Your medical school class will be fifty-fifty (with both the men and the women significantly more varied by race and ethnicity than they were in my era)—and that means that you will be in a profession, overall, that will be fifty-fifty. Not necessarily every subset—there’s plenty of variation from urology to psychiatry to cardio-thoracic surgery to ob-gyn—but fifty-fifty overall. That is remarkable. Yes, I could lecture you about the need to promote more women to positions of authority, the need for more female department chairs, the need to encourage women to go into the surgical subspecialties in greater numbers. But we should also celebrate the reality that a female medical student is now just a medical student, a female doctor is just a doctor.

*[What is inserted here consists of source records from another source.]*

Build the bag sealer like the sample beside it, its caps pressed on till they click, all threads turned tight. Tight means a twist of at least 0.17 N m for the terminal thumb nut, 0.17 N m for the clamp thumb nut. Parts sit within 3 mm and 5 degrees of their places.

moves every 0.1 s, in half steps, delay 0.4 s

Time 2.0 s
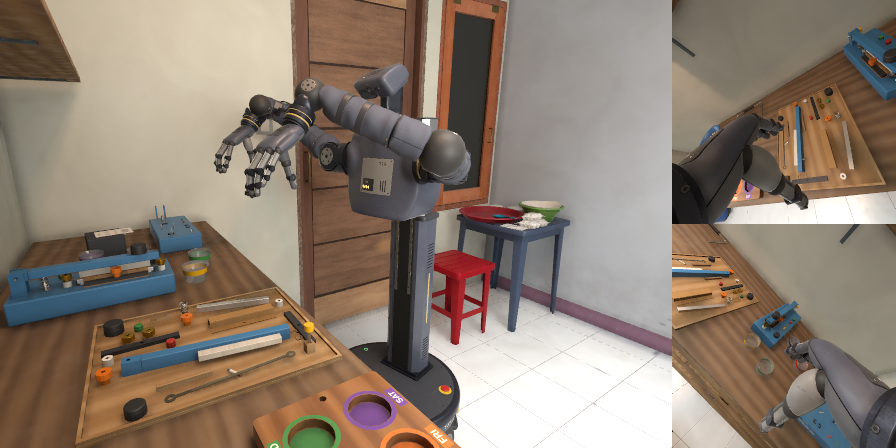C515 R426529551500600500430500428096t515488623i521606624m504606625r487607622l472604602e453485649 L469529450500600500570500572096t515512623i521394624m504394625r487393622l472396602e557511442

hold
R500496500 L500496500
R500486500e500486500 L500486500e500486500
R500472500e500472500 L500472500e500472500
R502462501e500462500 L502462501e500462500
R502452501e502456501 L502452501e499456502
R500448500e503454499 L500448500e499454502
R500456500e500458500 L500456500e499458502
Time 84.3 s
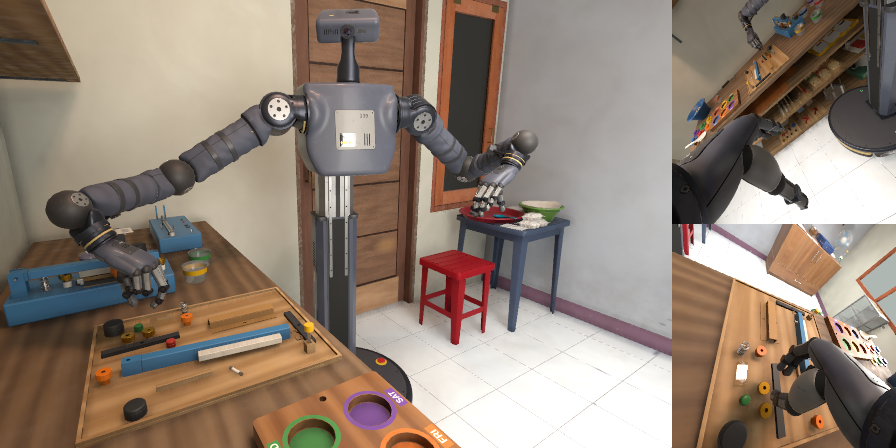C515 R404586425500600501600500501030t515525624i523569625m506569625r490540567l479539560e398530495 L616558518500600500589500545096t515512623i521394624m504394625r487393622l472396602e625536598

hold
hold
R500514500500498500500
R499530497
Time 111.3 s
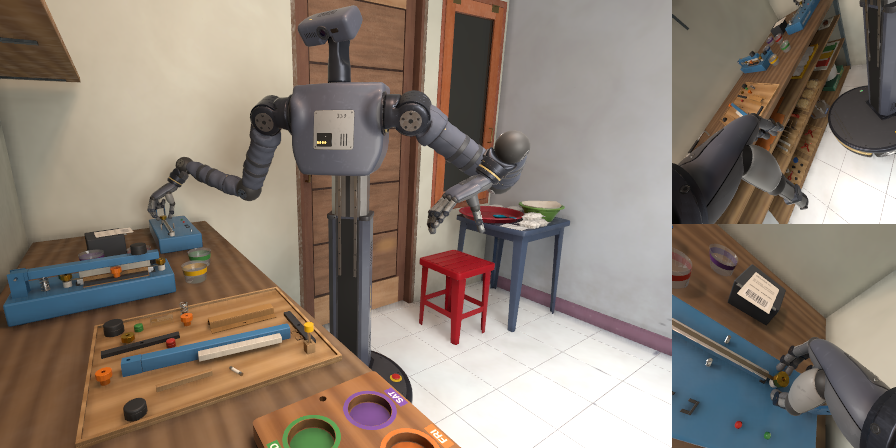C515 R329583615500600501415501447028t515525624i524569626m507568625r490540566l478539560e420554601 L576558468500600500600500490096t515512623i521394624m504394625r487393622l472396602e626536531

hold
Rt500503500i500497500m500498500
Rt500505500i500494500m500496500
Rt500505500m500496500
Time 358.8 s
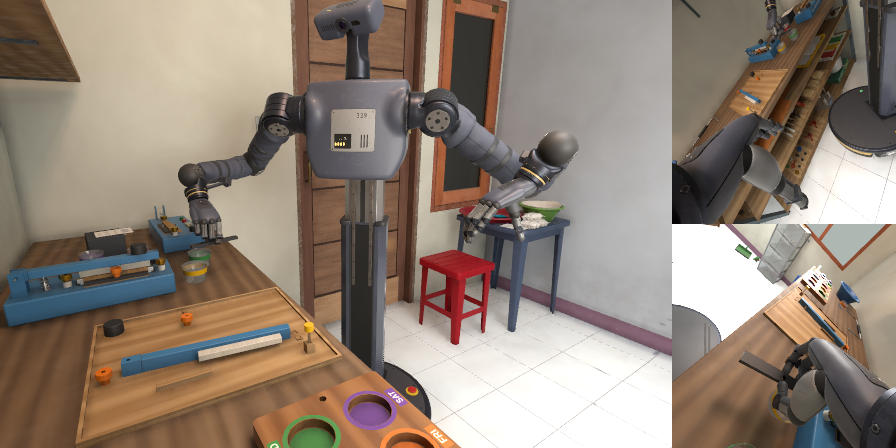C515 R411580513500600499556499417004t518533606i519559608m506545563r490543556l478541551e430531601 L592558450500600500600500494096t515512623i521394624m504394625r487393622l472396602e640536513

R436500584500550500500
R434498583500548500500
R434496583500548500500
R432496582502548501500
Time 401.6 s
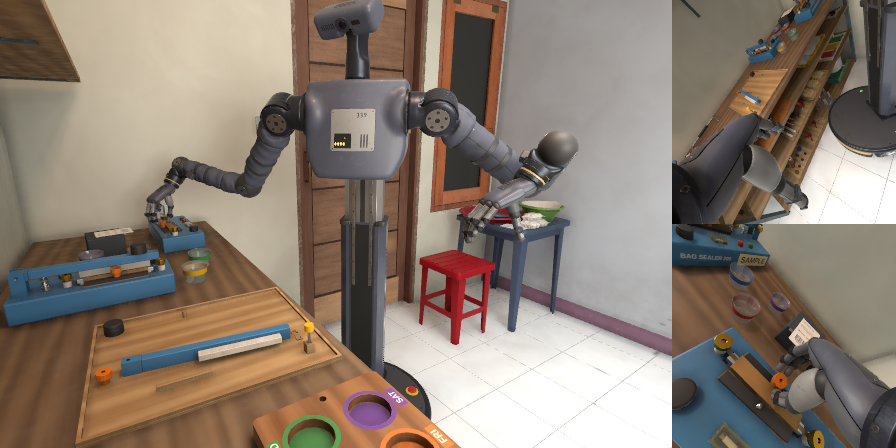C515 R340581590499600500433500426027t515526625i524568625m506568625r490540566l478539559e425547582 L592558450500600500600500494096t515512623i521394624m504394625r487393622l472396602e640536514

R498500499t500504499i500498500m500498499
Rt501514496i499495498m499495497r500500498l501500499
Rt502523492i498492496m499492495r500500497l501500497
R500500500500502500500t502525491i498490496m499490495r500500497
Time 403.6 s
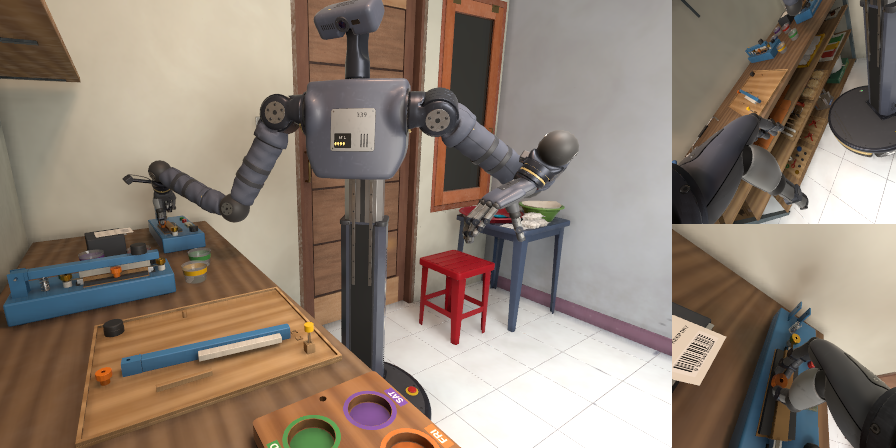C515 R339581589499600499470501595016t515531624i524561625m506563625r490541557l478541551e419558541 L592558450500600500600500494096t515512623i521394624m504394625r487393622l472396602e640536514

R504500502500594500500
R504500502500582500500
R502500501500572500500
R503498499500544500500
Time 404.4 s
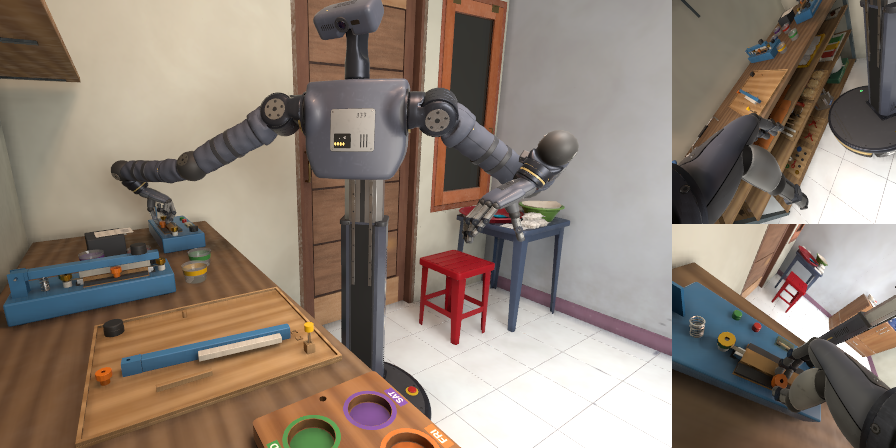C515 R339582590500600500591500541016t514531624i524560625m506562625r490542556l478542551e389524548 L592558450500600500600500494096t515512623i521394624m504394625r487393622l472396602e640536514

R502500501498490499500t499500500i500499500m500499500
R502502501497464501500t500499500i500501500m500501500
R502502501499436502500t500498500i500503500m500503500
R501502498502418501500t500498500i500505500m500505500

In the late 1980s, I wrote a story for the New York Times Magazine about the greater number of women goinginto medicine, which they published under the title “Are Women Better Doctors?” I didn’t think it was the best title. Yes, I had asked the women doctors I interviewed whether they thought there were differences in how men and women practiced medicine, and yes, the women had essentially all said, yes, there are differences, let’s face it, we’re better! But I meant to include this halfhumorously, more as evidence of woman-doctor pride and solidarity than anything else. The story ran with that title, and I got dozens and dozens of angry letters, mostly from doctors, male and female, all objecting to the title rather than to the article. The question itself was offensive, they said. A good doctor is a good doctor; there are bad female doctors and good male doctors and vice versa. How would you like it, several of the letters queried, if you saw an article published with a title like, are men better doctors, are whites better doctors, are Jews better doctors?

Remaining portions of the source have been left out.